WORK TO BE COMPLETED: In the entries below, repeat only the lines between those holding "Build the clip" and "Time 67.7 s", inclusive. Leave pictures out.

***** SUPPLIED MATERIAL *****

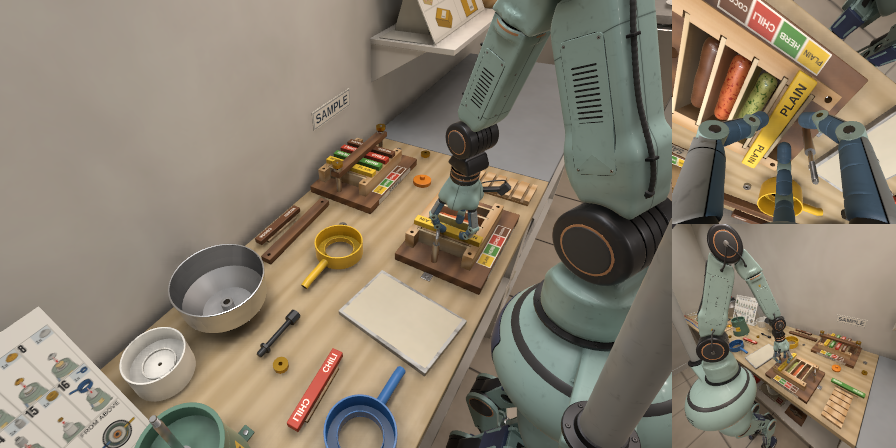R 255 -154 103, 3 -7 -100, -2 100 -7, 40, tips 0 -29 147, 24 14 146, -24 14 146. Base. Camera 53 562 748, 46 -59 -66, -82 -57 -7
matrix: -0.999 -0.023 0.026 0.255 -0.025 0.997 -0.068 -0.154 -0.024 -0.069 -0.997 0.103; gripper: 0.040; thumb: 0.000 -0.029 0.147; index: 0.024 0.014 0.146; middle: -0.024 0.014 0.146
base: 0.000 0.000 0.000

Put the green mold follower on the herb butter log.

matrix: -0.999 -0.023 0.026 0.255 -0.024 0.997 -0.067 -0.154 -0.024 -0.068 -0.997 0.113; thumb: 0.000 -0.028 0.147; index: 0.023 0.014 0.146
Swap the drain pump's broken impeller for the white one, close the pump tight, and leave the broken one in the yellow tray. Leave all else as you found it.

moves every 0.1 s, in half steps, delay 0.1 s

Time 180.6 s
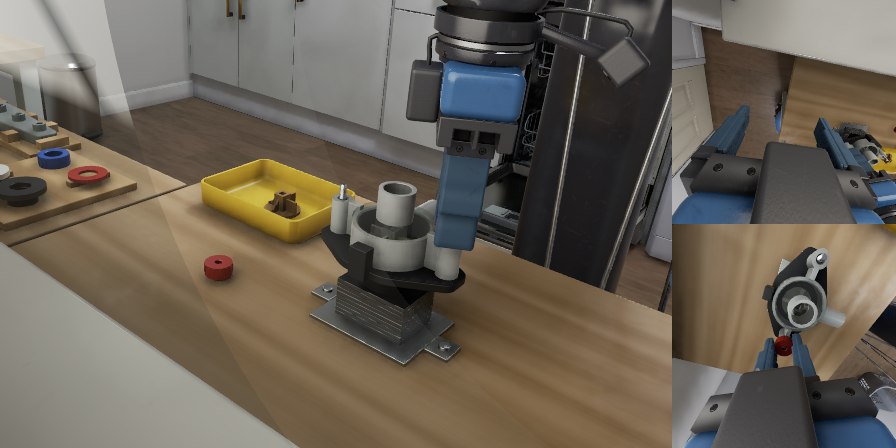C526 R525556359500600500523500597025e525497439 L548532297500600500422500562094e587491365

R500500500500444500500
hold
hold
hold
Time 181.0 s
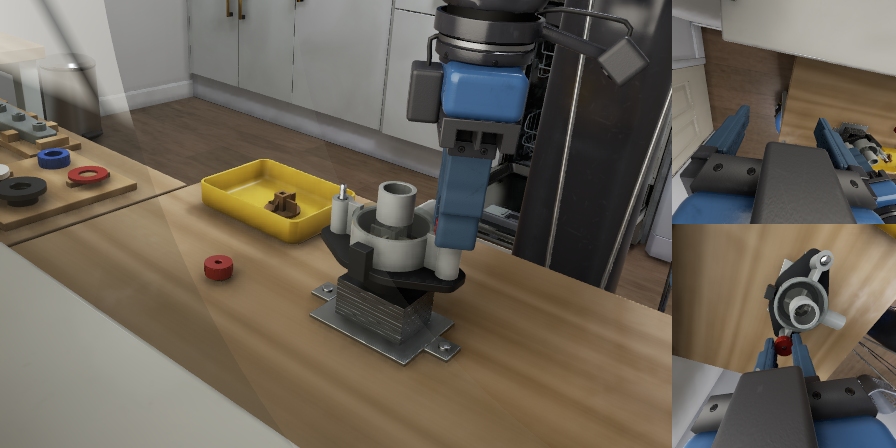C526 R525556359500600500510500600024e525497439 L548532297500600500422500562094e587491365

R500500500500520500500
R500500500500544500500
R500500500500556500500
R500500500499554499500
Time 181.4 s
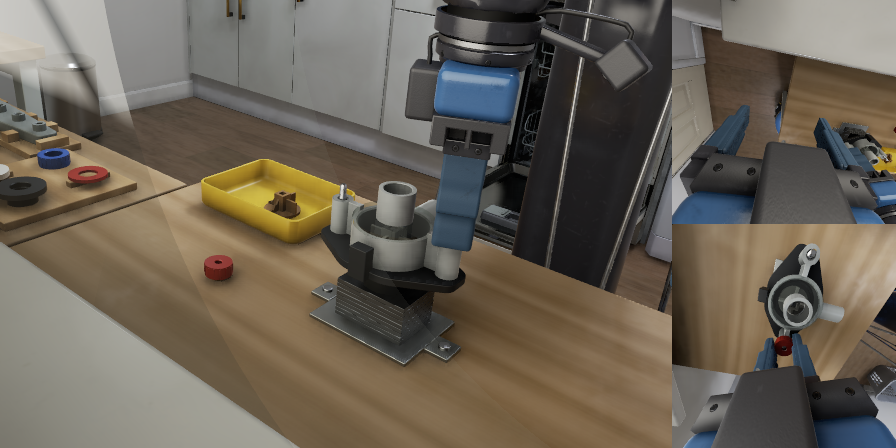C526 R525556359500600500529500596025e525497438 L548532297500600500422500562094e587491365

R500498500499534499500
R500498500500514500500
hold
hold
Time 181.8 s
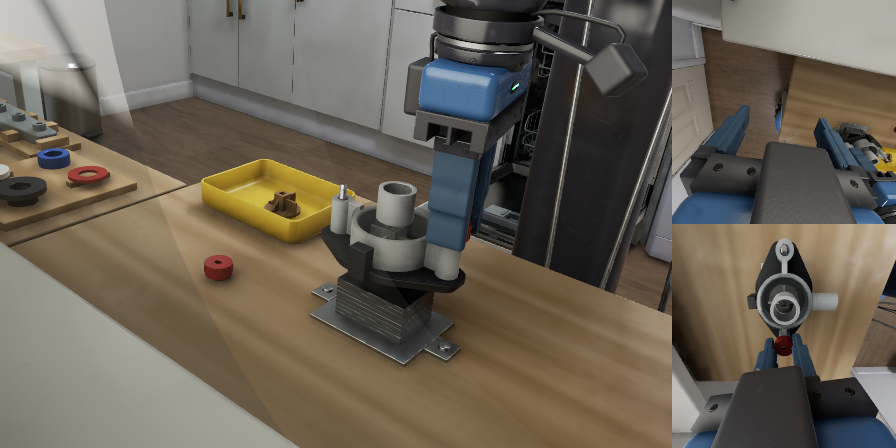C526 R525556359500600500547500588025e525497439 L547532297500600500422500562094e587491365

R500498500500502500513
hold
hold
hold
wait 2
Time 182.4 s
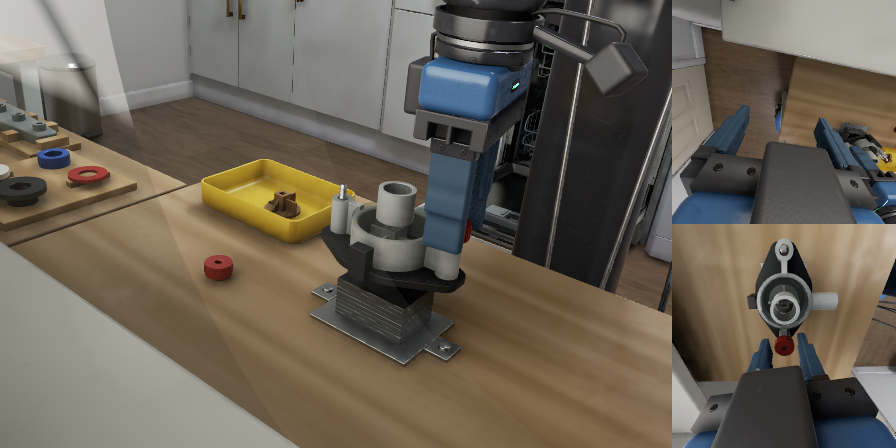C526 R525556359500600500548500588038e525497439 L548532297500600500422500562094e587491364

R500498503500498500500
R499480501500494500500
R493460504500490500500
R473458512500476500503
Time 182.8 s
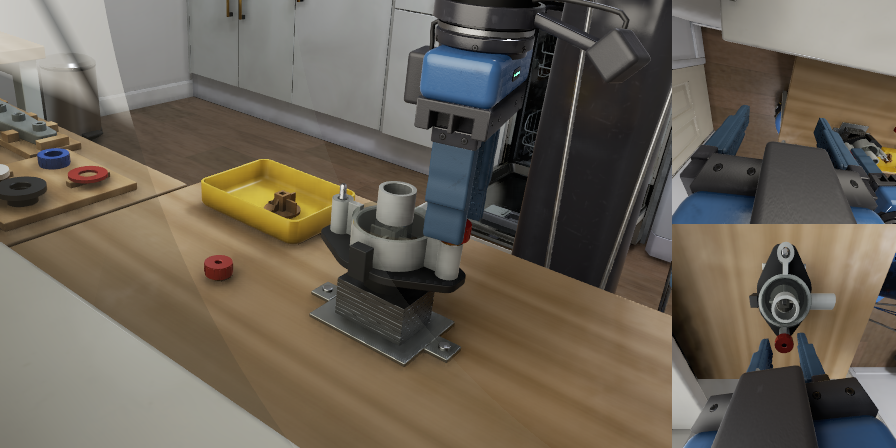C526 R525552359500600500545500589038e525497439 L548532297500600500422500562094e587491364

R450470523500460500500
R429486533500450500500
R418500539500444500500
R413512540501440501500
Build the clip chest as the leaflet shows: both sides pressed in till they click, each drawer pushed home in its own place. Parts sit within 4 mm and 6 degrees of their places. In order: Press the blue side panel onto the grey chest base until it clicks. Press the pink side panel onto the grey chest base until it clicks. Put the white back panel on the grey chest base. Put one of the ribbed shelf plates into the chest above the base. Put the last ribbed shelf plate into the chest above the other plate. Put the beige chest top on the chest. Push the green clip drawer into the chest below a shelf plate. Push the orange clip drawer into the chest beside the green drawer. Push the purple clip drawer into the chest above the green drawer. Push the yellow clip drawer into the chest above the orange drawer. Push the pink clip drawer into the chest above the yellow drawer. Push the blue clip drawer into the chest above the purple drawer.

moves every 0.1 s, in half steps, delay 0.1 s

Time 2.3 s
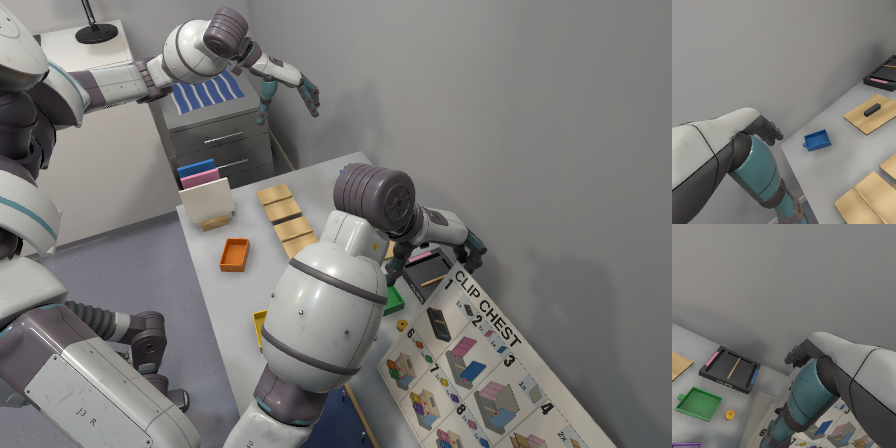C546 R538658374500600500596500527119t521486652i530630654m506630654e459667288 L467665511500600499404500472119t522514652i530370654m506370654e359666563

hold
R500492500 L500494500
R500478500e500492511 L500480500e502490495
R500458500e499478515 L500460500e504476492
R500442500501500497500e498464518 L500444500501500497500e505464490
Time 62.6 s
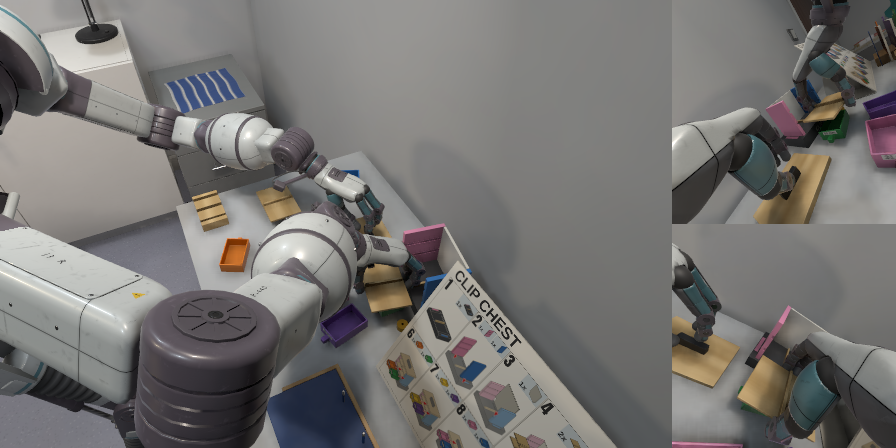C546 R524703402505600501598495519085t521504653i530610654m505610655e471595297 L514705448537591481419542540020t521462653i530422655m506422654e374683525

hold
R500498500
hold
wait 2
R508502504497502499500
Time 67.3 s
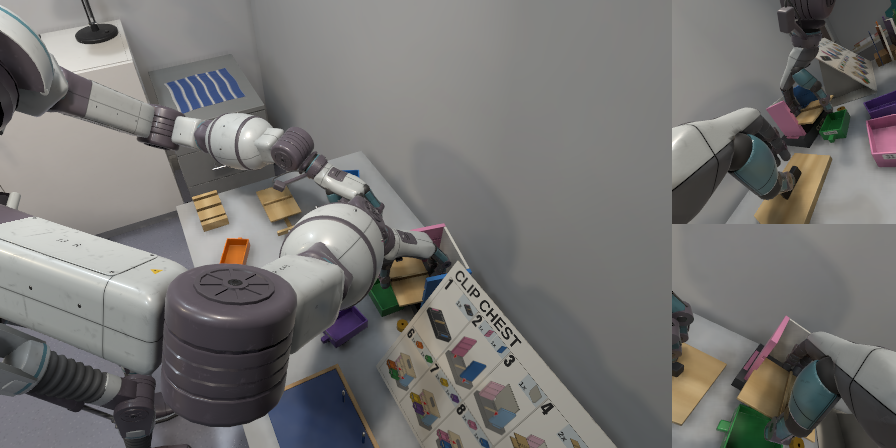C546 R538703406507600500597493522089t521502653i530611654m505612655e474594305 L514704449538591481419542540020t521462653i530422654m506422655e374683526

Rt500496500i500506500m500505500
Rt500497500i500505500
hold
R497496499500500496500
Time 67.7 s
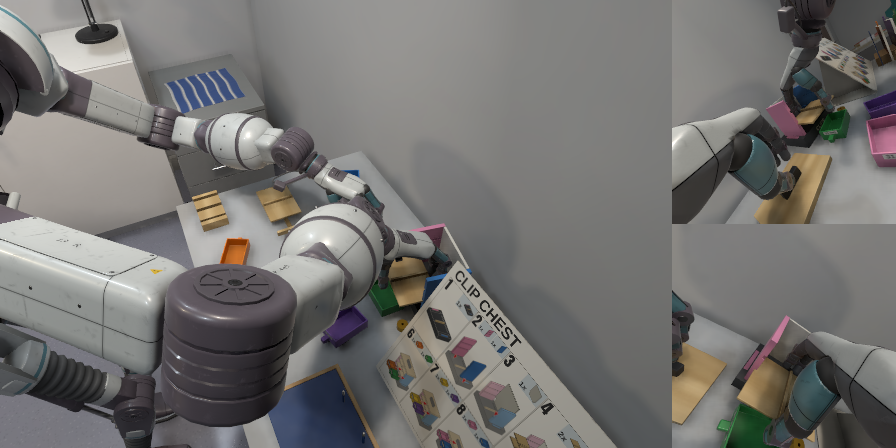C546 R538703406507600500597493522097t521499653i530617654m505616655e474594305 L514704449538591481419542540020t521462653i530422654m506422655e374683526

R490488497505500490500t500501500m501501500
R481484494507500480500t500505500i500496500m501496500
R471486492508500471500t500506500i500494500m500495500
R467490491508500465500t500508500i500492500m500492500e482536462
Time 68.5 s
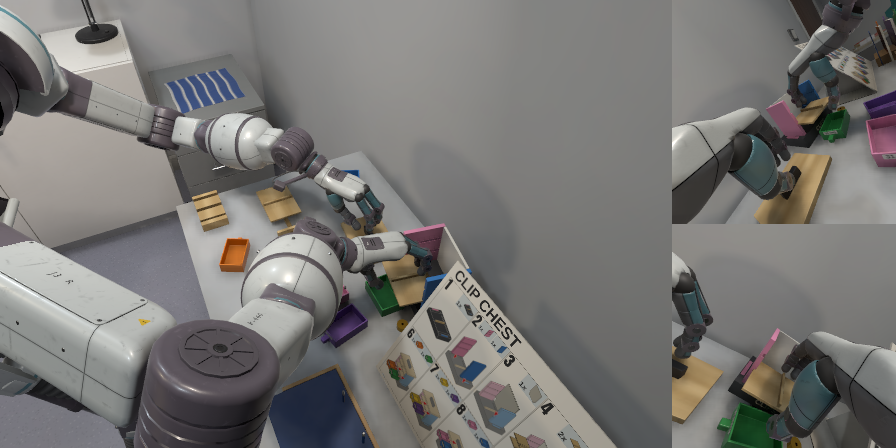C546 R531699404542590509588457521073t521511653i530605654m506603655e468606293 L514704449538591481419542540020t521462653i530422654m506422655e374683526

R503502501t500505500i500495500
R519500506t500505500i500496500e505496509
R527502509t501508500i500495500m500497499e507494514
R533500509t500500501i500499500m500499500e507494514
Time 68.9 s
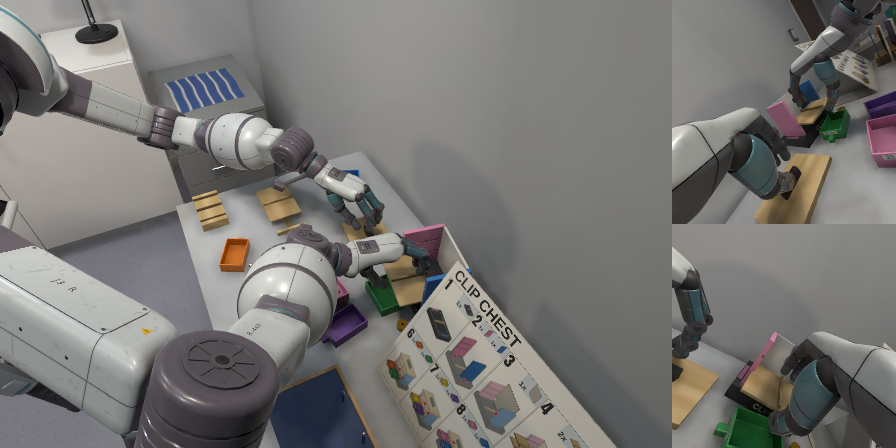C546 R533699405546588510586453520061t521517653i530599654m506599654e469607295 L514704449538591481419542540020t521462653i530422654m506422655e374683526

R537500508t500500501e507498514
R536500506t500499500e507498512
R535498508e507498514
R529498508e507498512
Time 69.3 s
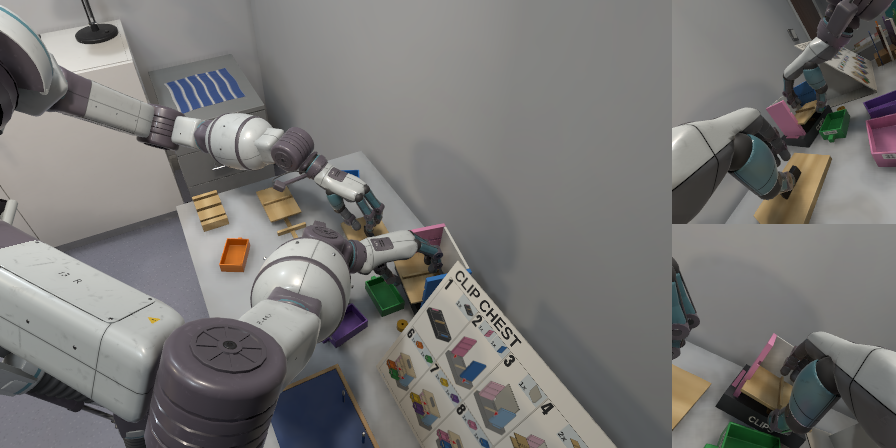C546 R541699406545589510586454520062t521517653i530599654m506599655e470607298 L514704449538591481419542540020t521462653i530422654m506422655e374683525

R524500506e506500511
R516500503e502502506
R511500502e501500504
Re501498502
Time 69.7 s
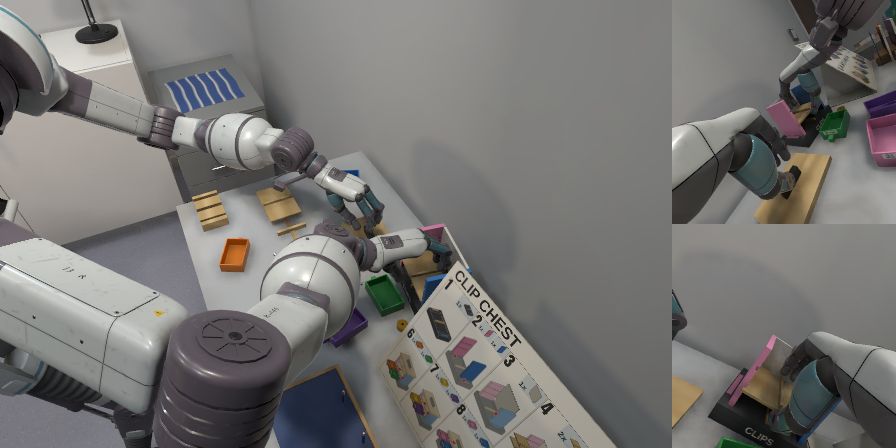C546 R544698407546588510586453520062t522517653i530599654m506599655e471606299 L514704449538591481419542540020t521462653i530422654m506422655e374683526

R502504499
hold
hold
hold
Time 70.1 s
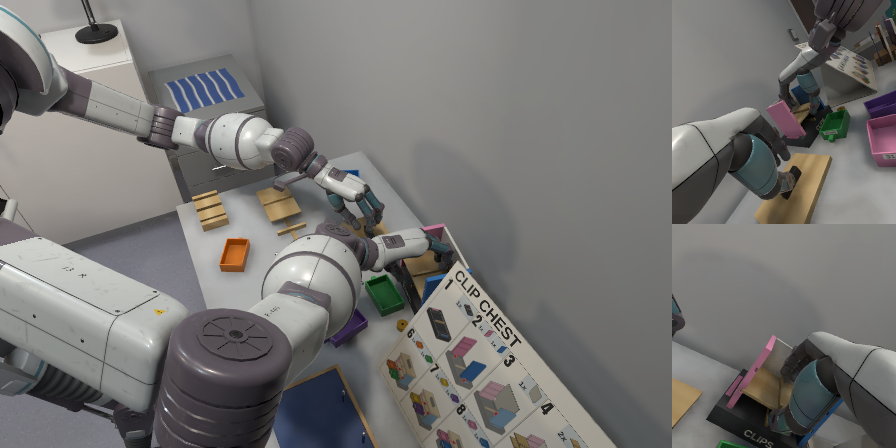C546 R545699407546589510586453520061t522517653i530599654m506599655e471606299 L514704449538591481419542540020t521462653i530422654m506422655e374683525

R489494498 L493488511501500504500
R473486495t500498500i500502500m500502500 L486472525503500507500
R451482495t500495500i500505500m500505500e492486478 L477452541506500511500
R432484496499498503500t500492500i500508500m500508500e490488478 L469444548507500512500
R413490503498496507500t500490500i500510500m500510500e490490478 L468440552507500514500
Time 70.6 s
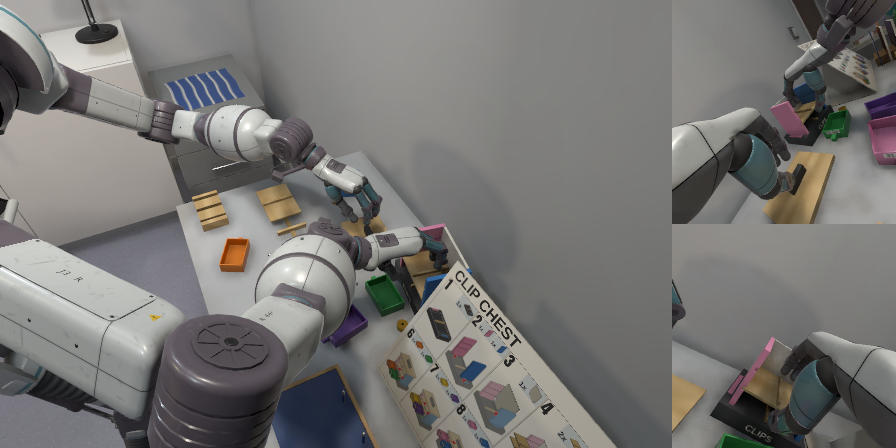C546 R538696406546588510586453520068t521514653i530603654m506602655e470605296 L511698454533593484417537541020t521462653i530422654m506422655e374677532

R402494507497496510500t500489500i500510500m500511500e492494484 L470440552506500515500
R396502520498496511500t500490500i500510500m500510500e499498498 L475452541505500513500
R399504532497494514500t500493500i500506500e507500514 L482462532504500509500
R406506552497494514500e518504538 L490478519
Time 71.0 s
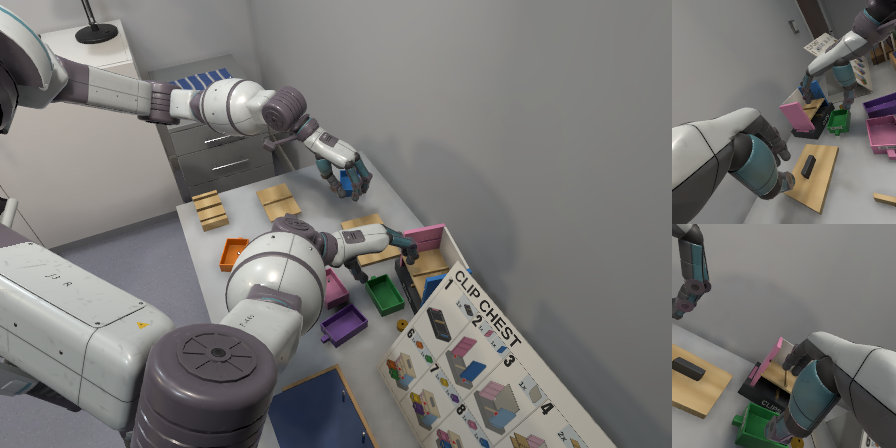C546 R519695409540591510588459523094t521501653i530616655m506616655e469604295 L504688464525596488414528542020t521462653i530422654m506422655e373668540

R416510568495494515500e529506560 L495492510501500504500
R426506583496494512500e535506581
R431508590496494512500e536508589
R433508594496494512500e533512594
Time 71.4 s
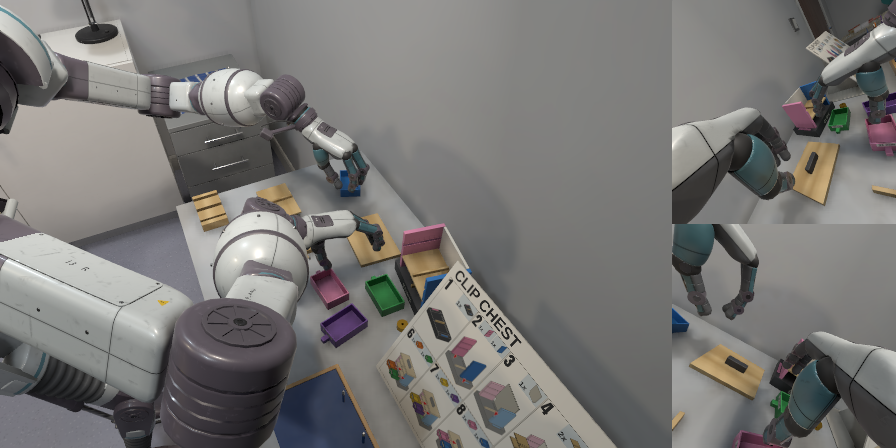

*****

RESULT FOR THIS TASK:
Build the clip chest as the leaflet shows: both sides pressed in till they click, each drawer pushed home in its own place. Parts sit within 4 mm and 6 degrees of their places. In order: Press the blue side panel onto the grey chest base until it clicks. Press the pink side panel onto the grey chest base until it clicks. Put the white back panel on the grey chest base. Put one of the ribbed shelf plates into the chest above the base. Put the last ribbed shelf plate into the chest above the other plate. Put the beige chest top on the chest. Push the green clip drawer into the chest below a shelf plate. Push the orange clip drawer into the chest beside the green drawer. Push the purple clip drawer into the chest above the green drawer. Push the yellow clip drawer into the chest above the orange drawer. Push the pink clip drawer into the chest above the yellow drawer. Push the blue clip drawer into the chest above the purple drawer.

moves every 0.1 s, in half steps, delay 0.1 s

Time 2.3 s
C546 R538658374500600500596500527119t521486652i530630654m506630654e459667288 L467665511500600499404500472119t522514652i530370654m506370654e359666563

hold
R500492500 L500494500
R500478500e500492511 L500480500e502490495
R500458500e499478515 L500460500e504476492
R500442500501500497500e498464518 L500444500501500497500e505464490
Time 62.6 s
C546 R524703402505600501598495519085t521504653i530610654m505610655e471595297 L514705448537591481419542540020t521462653i530422655m506422654e374683525

hold
R500498500
hold
wait 2
R508502504497502499500
Time 67.3 s
C546 R538703406507600500597493522089t521502653i530611654m505612655e474594305 L514704449538591481419542540020t521462653i530422654m506422655e374683526

Rt500496500i500506500m500505500
Rt500497500i500505500
hold
R497496499500500496500
Time 67.7 s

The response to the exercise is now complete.